The Genome Analyzer II system was utilized to help create nucleosome maps of Saccharomyces cerevisiae and Candida albicans. Resultant gene sets were categorized into those closely associated (category I, growth-related), negatively associated (category II, stress-related), or species differentially associated (category III, aerobic respiration-related) with growth-related gene expression. They found promoters of category I genes encoded for open nucleosome organization, of category II, closed nucleosome organization, and in category III, C. albicans had open nucleosome-, and S. cerevisiae closed nucleosome-encoding aerobic respiration gene promoters.

Mouse models of medulloblastomas (MBs) were used to investigate micro RNA (miRNA) contribution to tumor development. Nine miRNAs encoded by the miR-17 approximately 92 cluster (Oncomir-1) were shown to be overexpressed in cerebellar granule neuron progenitors, which some MBs originate from, as well as developing mouse cerebellum, but not in mature neurons. The authors used “Illumina sequencers” to sequence small RNAs linked to specific initiating mutations from post-natal day 6 and 1 month old mice in MB models.

To investigate gene-expression in a colon cancer cell line, the authors used their own “oligo-capping method” and the Genome Analyzer to conduct a massively parallel sequencing study. They examined positional information of transcriptional start sites (TSSs) and gene expression with a comparison between cells in both normal and hypoxic conditions. They found genome-wide transcriptional alterations between the two conditions, including regions with enriched hypoxia-induced promoters. Their methods enabled “absolute quantification of the transcripts” without the need for probes or PCR primers.

Chromatin-immunoprecipitation sequencing (ChIP-seq) was used to investigate growth factor independent 1 (Gfi-1).
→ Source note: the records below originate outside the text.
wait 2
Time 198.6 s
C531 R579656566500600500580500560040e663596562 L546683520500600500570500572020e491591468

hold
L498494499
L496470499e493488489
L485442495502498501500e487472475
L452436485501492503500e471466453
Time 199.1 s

This transcriptional repressor aids Th2 cell expansion and inhibits differentiation of naïve CD4 T-cells to Th17 or iTreg cells. Gfi-1 itself is repressed by TGF-beta. Th17 cells produce IL-17a and IL-17f , involved in immunity. Some iTreg CD4-cells express the immune response-suppressing CD103. The authors showed that Gfi-1-lysine-specific demethylase 1 repressive complex binds to the “intergenic region of II17a/II17f loci and to introns 1 of CD103.”
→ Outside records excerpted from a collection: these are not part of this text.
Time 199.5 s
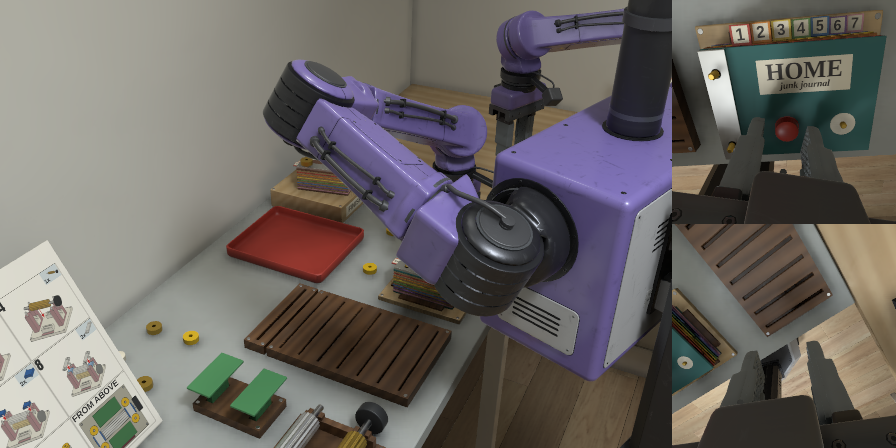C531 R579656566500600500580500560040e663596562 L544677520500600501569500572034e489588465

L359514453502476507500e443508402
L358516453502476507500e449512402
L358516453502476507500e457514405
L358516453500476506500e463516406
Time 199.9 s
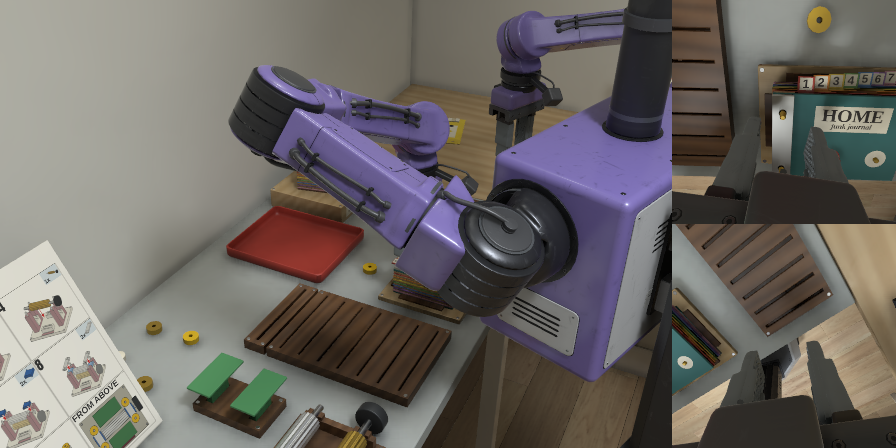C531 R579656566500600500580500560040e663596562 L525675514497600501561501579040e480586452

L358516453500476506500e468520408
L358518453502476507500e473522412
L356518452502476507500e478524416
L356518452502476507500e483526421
The authors developed immuno-SSAKE (iSSAKE) assembly software to investigate T-cell metagenomes utilizing the unique profile of the CDR3. They paired the alignment of sequenced short reads, constructed using the Genome Analyzer, and seeded de novo assembly. They created 20 million reads (36, 42, or 50 nt) with 1-2% random error, and seeded “iSSAKE de novo assemblies of CDR3.” The use of 42 nt and 50 nt reads to characterize sTCRß sequences was more sensitive than 36 nt reads.